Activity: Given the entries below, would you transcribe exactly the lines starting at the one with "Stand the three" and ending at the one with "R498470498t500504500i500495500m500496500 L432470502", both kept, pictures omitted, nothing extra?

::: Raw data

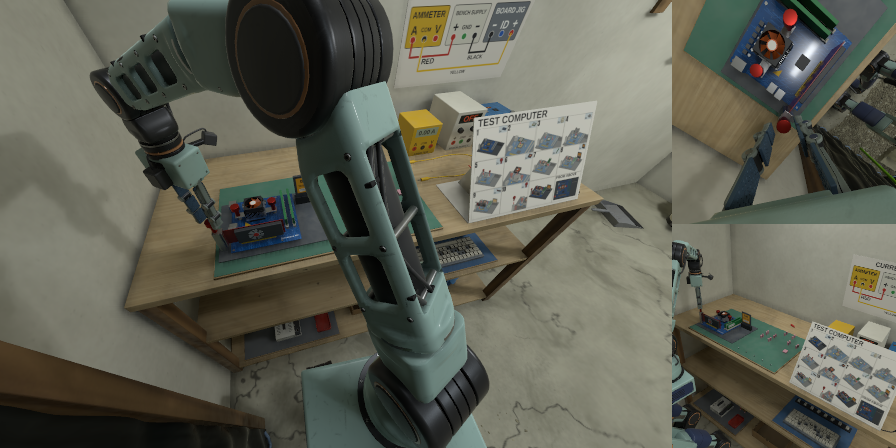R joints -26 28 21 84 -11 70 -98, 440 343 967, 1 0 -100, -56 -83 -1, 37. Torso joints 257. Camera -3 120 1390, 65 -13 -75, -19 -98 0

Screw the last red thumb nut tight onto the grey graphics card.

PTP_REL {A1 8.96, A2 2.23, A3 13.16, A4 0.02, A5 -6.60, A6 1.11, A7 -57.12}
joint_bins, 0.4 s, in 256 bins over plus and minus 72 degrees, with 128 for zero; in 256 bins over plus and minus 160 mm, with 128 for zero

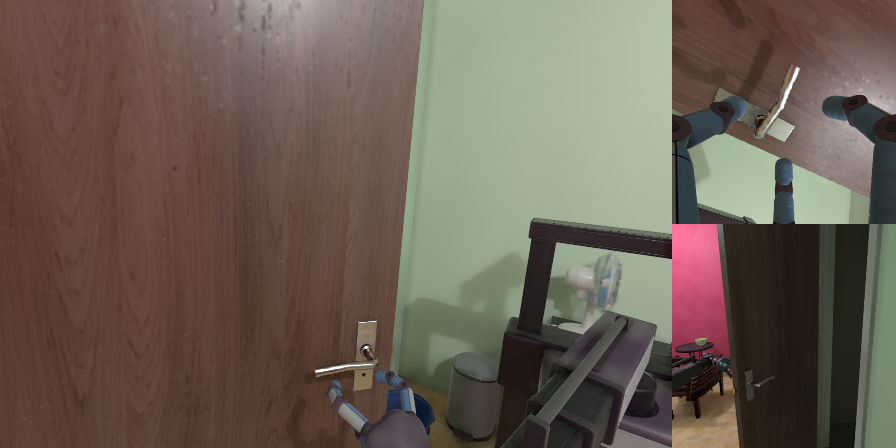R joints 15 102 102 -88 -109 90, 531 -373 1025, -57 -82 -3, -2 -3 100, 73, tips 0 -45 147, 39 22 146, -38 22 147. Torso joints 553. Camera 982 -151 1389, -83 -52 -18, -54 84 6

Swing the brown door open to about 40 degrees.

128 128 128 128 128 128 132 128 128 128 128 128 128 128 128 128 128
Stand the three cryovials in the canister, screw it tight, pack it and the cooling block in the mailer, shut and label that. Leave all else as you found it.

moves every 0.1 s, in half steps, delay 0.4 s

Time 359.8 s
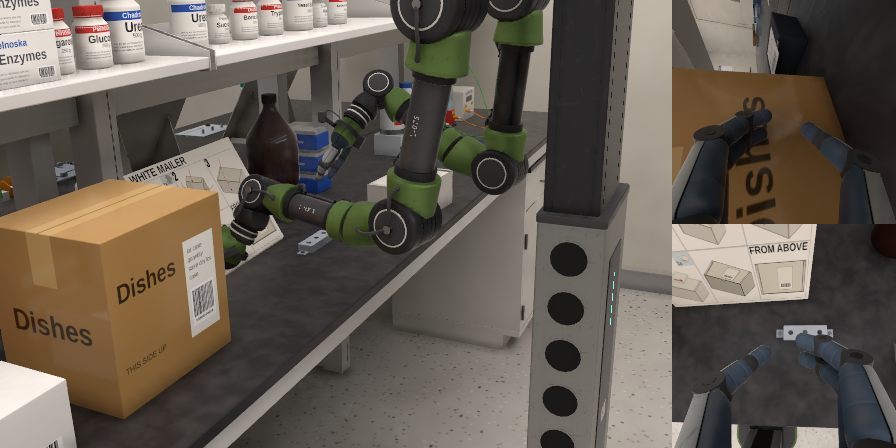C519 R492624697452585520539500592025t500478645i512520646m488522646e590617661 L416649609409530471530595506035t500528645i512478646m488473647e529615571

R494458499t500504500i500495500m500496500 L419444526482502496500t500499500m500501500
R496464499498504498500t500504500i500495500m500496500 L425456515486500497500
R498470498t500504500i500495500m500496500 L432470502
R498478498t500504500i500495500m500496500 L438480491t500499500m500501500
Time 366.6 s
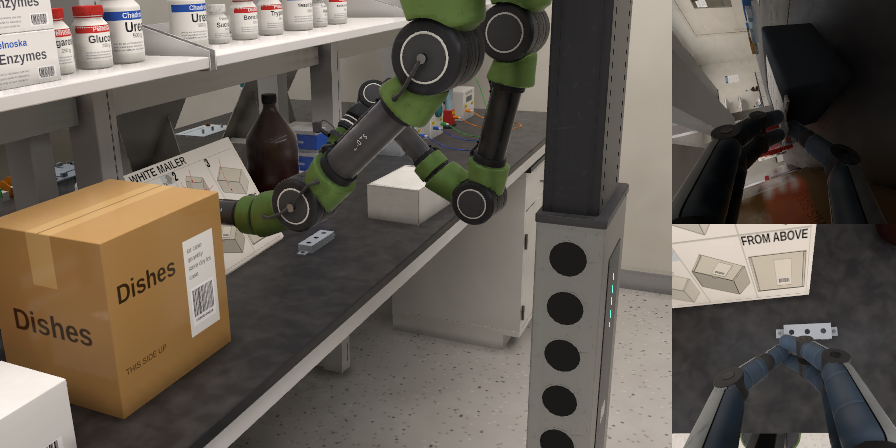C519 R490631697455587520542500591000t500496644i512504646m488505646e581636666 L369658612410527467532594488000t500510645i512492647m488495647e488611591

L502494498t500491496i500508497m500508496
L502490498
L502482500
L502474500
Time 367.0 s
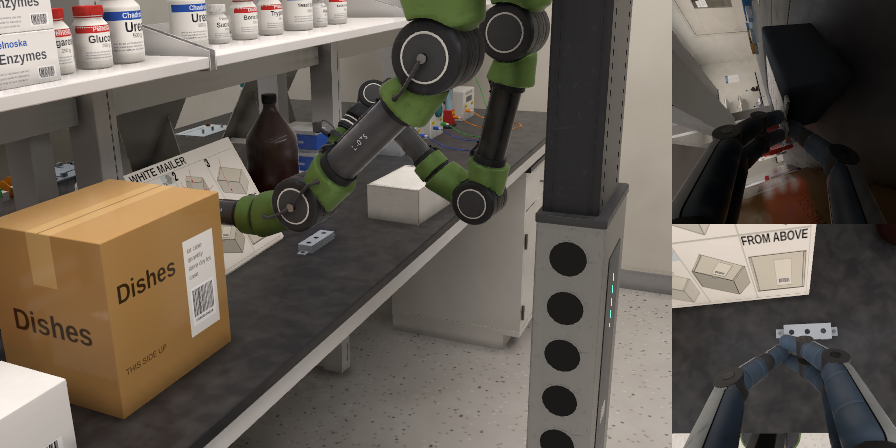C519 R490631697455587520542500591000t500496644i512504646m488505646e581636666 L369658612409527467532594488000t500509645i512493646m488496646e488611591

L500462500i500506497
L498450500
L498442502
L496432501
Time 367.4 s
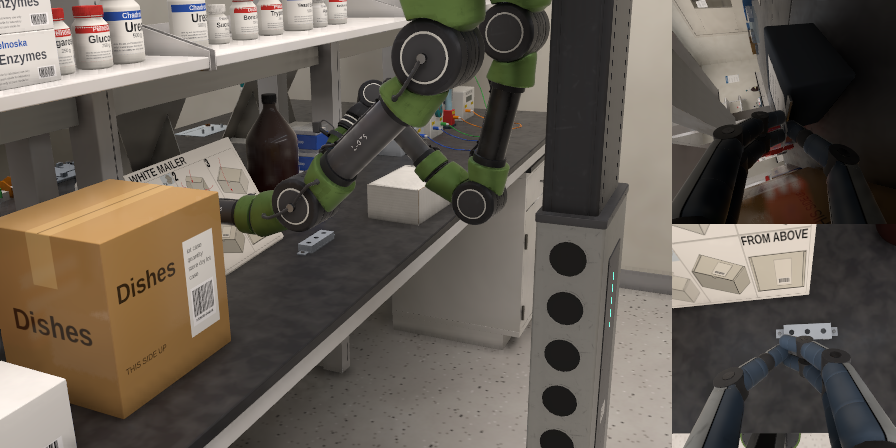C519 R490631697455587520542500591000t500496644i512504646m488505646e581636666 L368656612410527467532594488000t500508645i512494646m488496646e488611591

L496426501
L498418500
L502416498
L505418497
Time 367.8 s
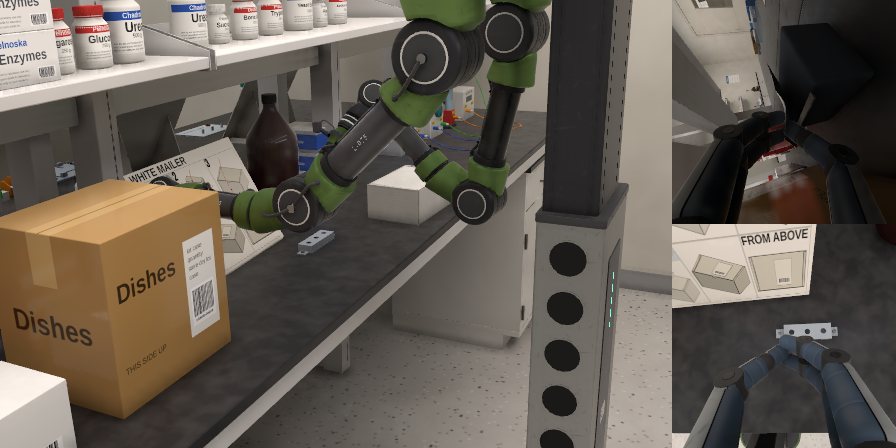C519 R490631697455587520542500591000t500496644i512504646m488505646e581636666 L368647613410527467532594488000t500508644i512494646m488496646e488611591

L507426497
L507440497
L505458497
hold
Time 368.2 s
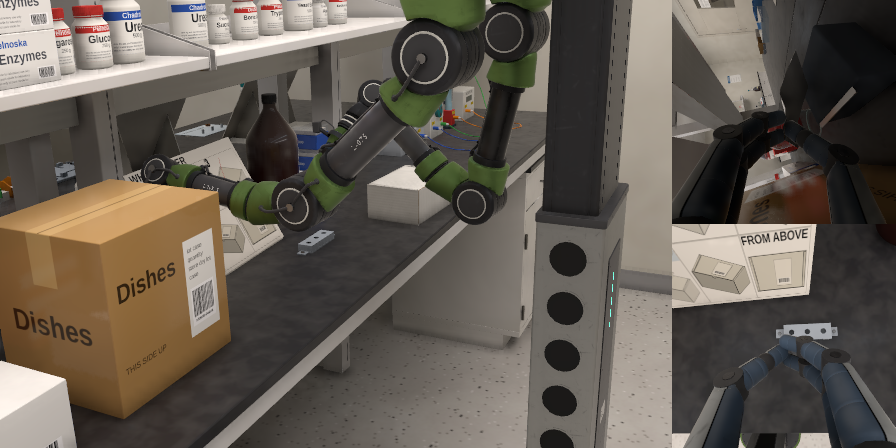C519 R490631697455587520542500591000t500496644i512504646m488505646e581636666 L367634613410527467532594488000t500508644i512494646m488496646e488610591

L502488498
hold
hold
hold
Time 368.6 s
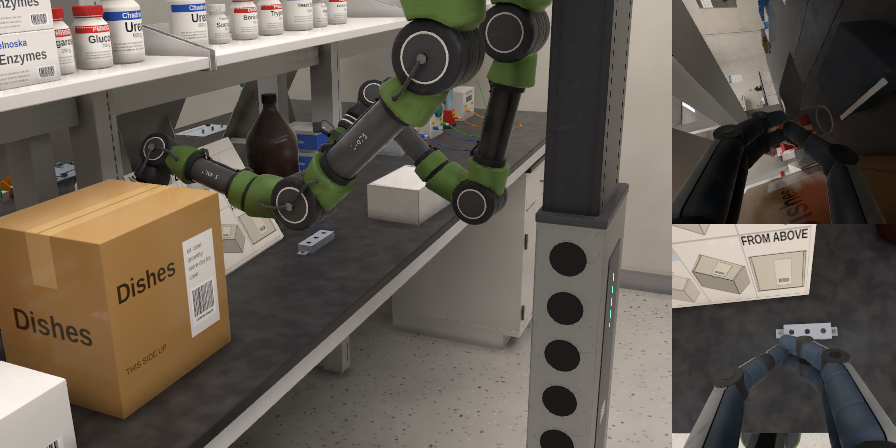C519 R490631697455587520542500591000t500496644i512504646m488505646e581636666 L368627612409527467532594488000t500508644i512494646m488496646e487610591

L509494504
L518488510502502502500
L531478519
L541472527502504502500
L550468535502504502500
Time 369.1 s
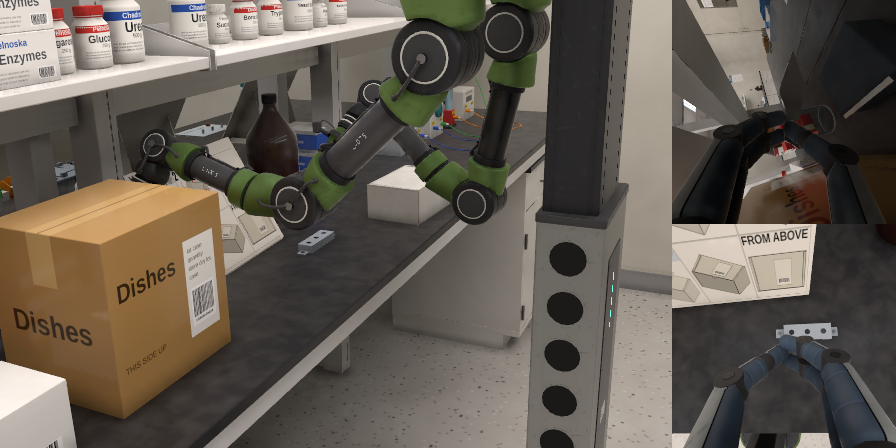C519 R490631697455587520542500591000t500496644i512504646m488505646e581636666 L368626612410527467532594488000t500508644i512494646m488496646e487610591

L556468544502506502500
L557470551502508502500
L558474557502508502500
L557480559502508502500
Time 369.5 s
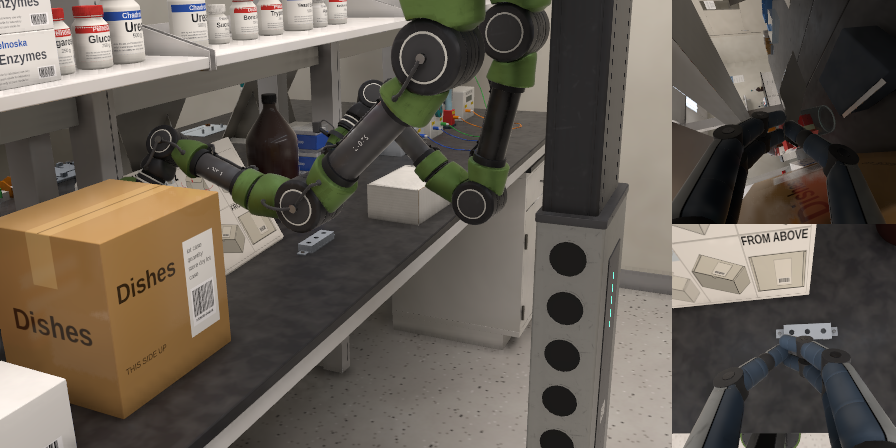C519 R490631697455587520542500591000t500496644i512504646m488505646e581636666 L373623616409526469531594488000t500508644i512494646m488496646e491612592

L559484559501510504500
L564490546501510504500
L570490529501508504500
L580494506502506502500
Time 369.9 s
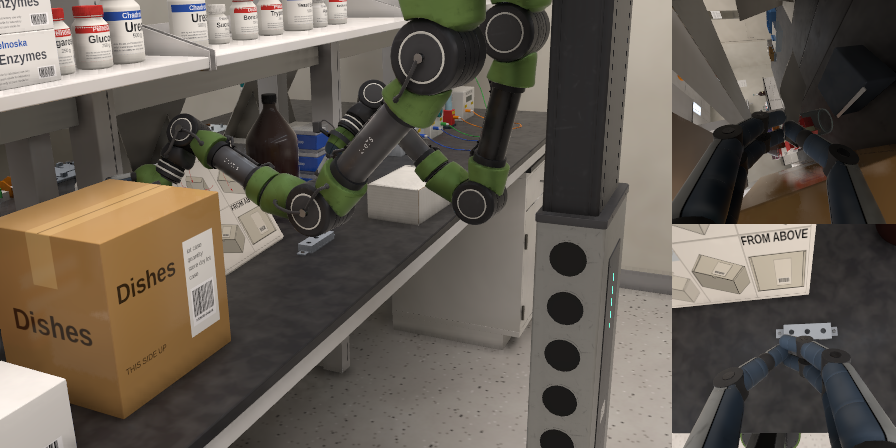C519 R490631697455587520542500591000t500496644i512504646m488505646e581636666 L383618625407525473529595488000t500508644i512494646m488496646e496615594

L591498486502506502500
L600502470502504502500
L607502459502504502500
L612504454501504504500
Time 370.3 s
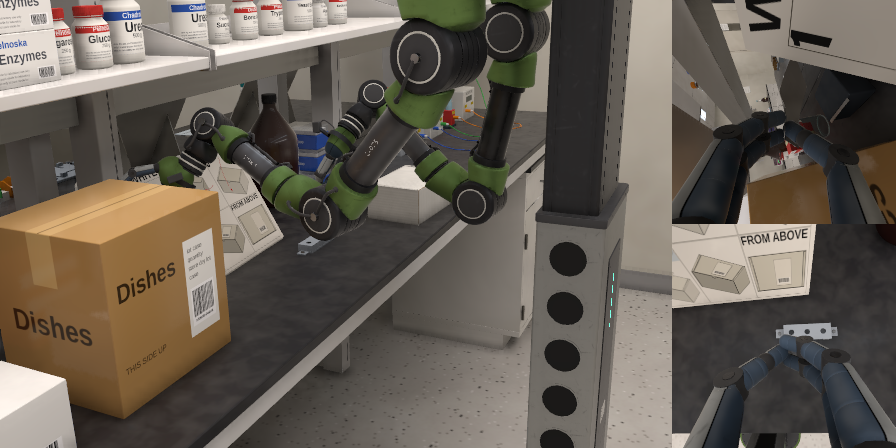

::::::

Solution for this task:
Stand the three cryovials in the canister, screw it tight, pack it and the cooling block in the mailer, shut and label that. Leave all else as you found it.

moves every 0.1 s, in half steps, delay 0.4 s

Time 359.8 s
C519 R492624697452585520539500592025t500478645i512520646m488522646e590617661 L416649609409530471530595506035t500528645i512478646m488473647e529615571

R494458499t500504500i500495500m500496500 L419444526482502496500t500499500m500501500
R496464499498504498500t500504500i500495500m500496500 L425456515486500497500
R498470498t500504500i500495500m500496500 L432470502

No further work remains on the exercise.